In this week's issue of Science, Miyuki Sato and Ken Sato from Gunma University in Japan report that autophagy is necessary for the removal of the paternal mitochondria genome in C. elegans. "Autophagosomes engulf paternal mitochondria, resulting in their lysosomal degradation during early embryogenesis," Sato and Sato write, adding that that gives rise to the maternal inheritance of mitochondria.
Similarly, Sara Al Rawi at the Université Pierre et Marie Curie in Paris and her colleagues write in this week's Science that in C. elegans, at fertilization, spermatozoon recruit autophagosomes that degrate the paternal mitochondria.

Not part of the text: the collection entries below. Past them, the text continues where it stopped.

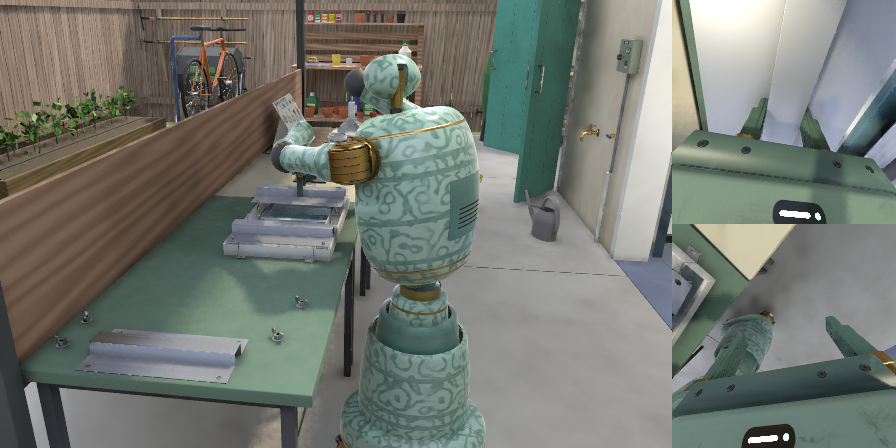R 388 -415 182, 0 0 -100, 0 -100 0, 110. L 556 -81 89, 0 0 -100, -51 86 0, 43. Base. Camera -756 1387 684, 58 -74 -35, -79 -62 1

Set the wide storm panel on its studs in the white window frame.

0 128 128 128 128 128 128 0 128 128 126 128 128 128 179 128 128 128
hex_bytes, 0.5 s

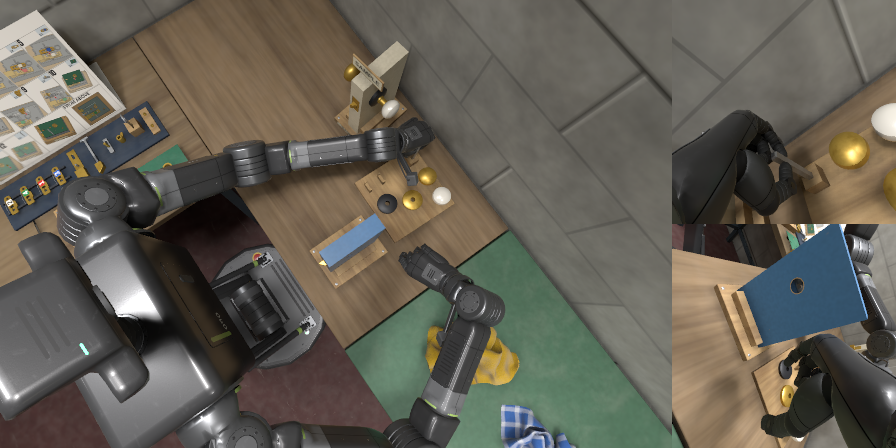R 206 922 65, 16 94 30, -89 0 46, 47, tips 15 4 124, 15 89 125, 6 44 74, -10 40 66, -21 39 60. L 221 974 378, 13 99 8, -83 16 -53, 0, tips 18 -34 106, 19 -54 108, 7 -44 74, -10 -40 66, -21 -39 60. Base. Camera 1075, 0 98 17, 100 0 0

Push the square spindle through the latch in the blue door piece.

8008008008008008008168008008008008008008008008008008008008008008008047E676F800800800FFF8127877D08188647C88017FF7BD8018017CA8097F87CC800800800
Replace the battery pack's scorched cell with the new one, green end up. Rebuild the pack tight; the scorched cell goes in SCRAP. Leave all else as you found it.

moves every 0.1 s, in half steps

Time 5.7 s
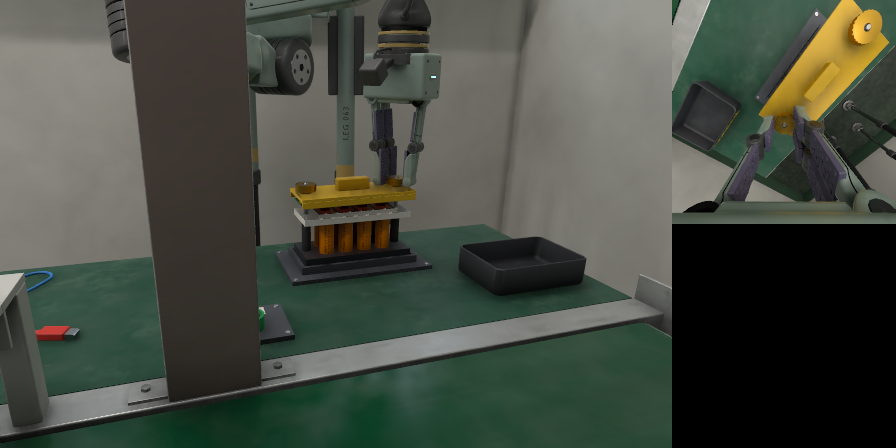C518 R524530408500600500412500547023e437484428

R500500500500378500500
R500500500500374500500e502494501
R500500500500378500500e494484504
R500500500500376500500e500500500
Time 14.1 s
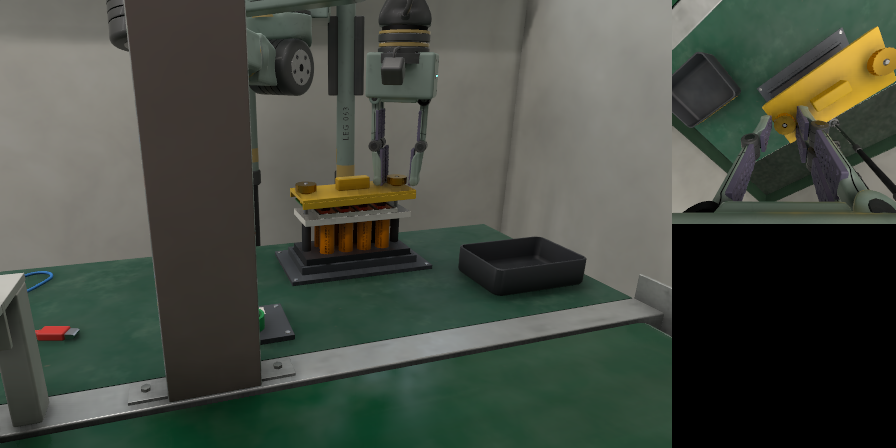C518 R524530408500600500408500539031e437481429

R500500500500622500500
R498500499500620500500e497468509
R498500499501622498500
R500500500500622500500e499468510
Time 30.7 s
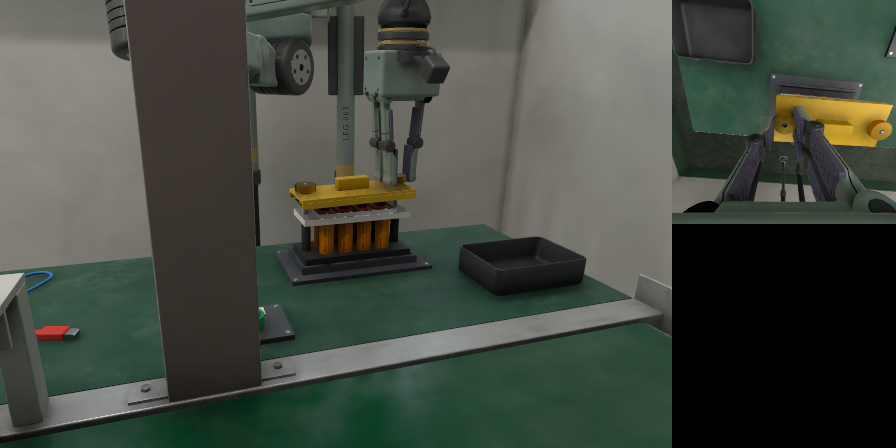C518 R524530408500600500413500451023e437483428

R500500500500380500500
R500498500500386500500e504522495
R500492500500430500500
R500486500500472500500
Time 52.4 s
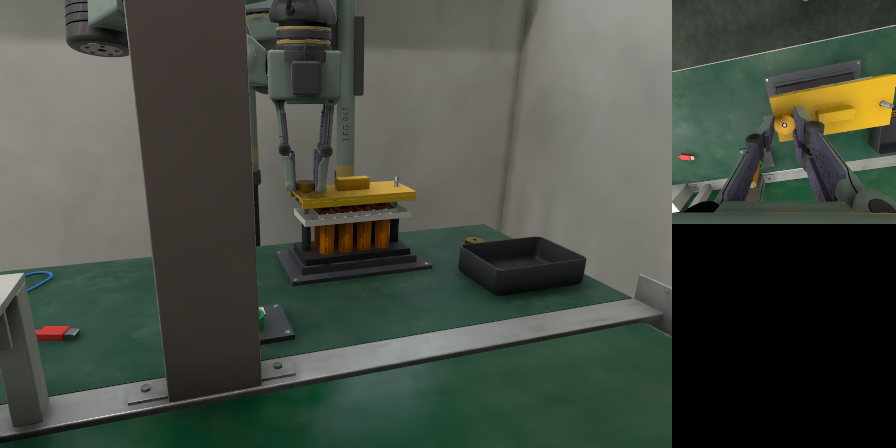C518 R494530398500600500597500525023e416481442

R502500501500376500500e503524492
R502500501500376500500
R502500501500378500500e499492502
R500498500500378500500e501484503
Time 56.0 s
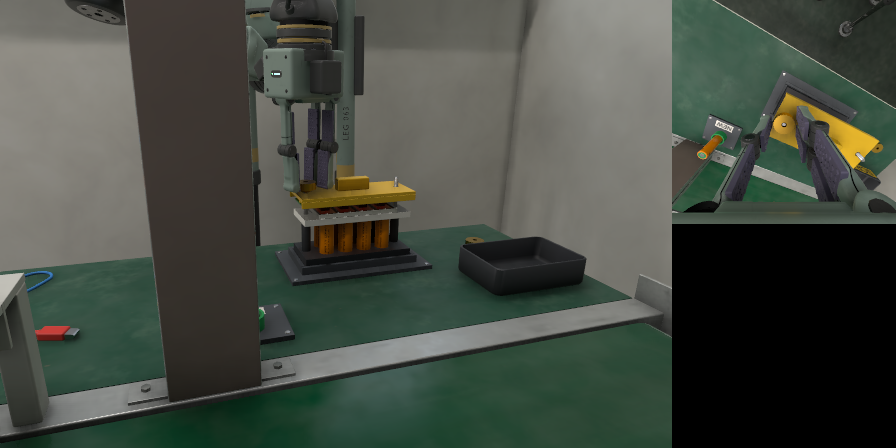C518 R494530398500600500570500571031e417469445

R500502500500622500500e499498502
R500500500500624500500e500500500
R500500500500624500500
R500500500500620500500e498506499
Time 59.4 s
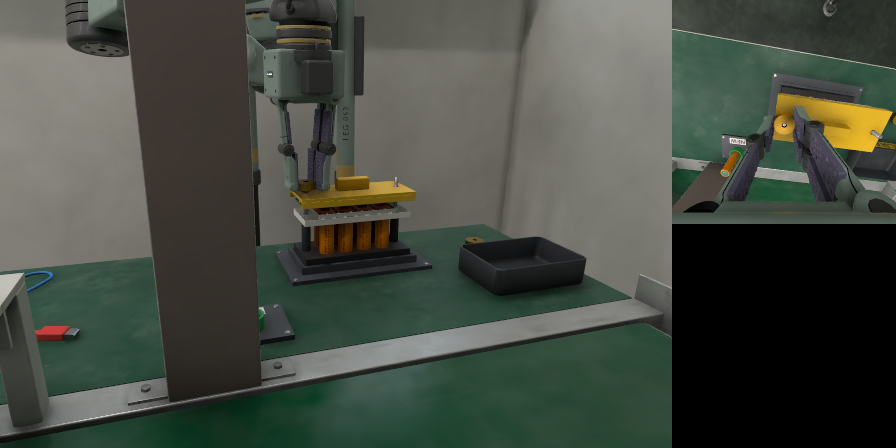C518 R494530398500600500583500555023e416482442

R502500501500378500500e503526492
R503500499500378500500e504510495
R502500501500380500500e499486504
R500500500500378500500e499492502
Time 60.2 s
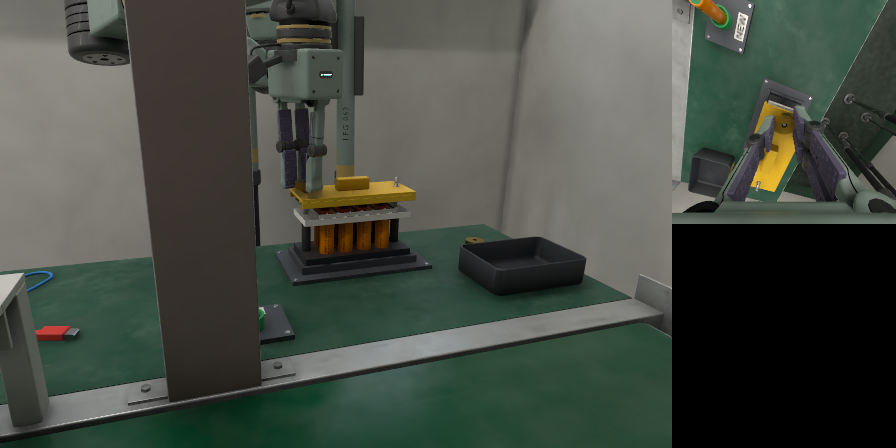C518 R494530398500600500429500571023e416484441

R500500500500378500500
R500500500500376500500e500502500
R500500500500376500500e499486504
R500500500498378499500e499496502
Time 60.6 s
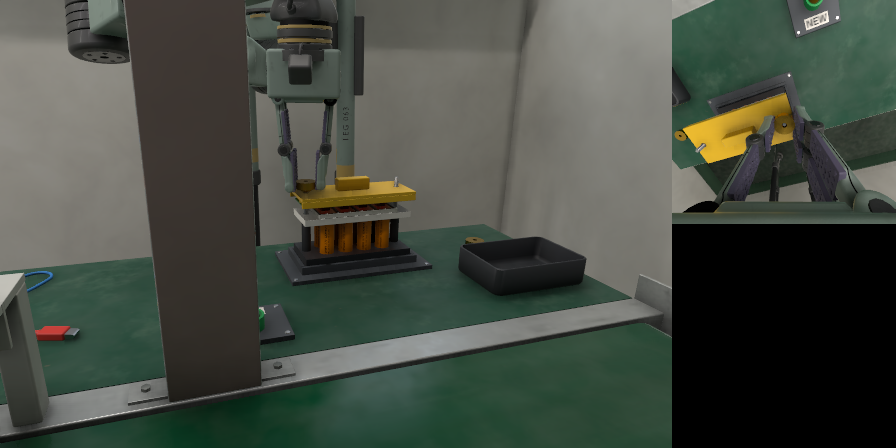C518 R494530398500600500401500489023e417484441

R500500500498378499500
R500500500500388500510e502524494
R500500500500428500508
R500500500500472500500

A related Perspectives article from the University of Texas Southwestern Medical Center's Beth Levine and The Weizmann Institute of Science's Zyulun Elazar notes that "the findings of Sato and Sato and Al Rawi et al. help to explain how paternal mitochondria and mtDNA are destroyed, but why they are destroyed remains a mystery."

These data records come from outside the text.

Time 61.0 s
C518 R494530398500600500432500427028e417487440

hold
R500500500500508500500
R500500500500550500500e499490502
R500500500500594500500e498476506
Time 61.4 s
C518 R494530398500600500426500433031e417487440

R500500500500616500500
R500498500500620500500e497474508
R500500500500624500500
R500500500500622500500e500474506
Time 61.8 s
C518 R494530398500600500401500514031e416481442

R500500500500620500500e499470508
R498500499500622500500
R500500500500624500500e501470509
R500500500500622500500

Also in this week's Science, researchers led by Dana-Farber Cancer Institute's Anthony Letai report that priming cancer cell mitochondria to the apoptotic threshold affects clinical response to cytotoxic chemotherapy agents. The researchers used BH3 profiling to determine the extent of priming in a number of cancer cell types, as BH3 is needed for mitochondrial cell death. "Here we show that differential mitochondrial priming correlates with, and may be a determinant of, differential chemosensitivity. One implication of these results is that agents that selectively increase priming in cancer cells, even if they do not cause cell death by themselves, might enhance the response of tumors to conventional chemotherapy," the researchers write.

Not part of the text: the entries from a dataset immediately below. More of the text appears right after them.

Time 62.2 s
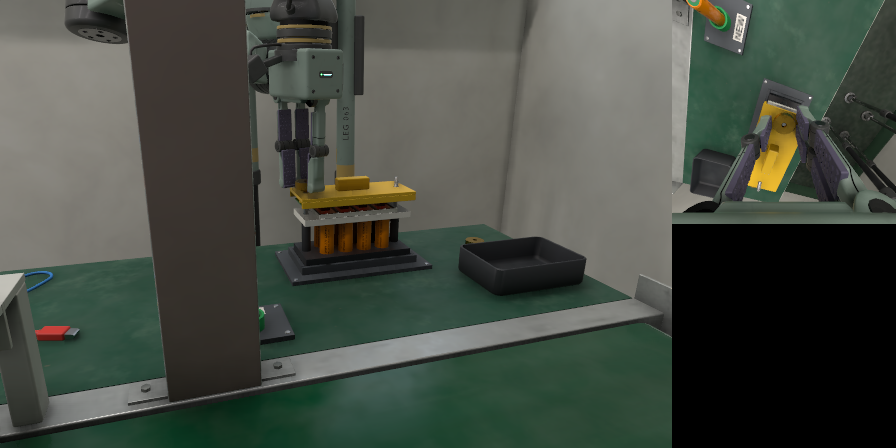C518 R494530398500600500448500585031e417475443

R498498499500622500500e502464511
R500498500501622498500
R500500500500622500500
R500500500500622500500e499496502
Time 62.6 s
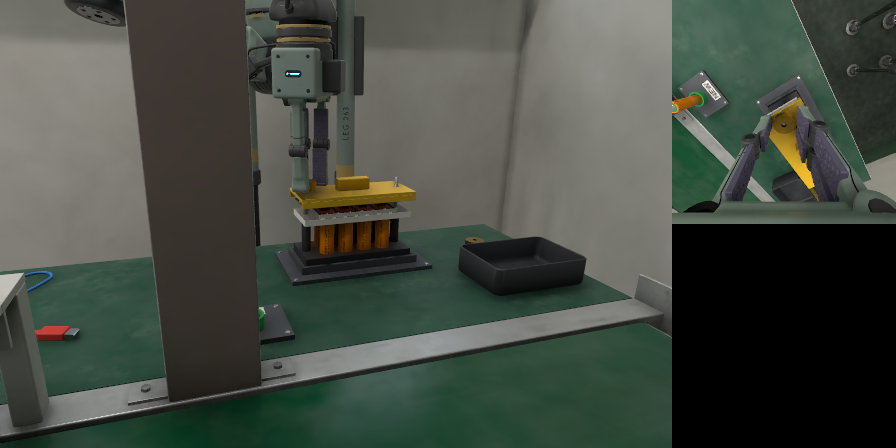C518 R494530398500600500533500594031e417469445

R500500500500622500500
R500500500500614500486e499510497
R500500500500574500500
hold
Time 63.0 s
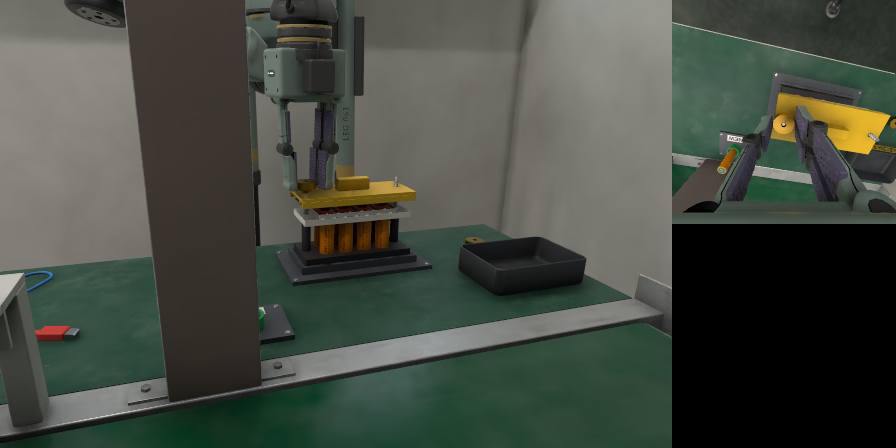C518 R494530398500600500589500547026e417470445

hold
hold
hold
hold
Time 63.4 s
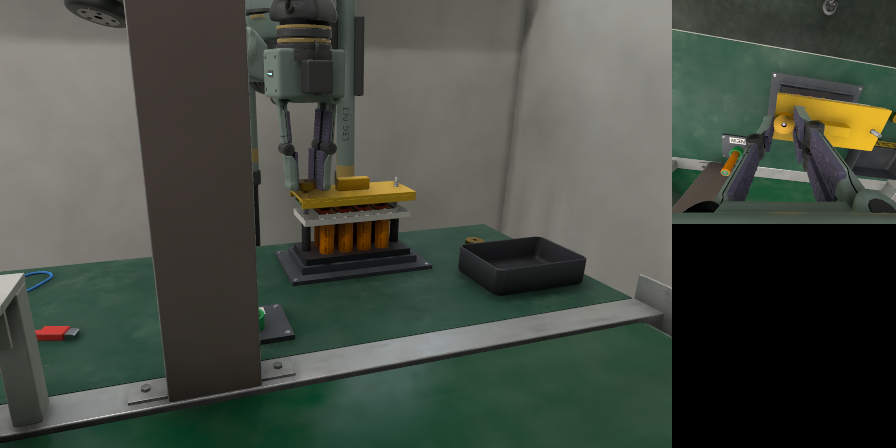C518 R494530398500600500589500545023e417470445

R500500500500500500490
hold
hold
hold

A related Perspectives article from Sanford-Burmhan Medical Research Institute's John Reed says that "whether a prominent role for mitochondrial priming applies for all types of cancer, especially solid tumors, remains to be determined." He adds, though, that "the link established between BH3 peptide–induced mitochondrial priming in vitro and clinical responses to chemotherapy, even if they are only applicable to hematological malignancies, bodes well for the various BH3 mimetic therapeutics currently marching their way through clinical trials."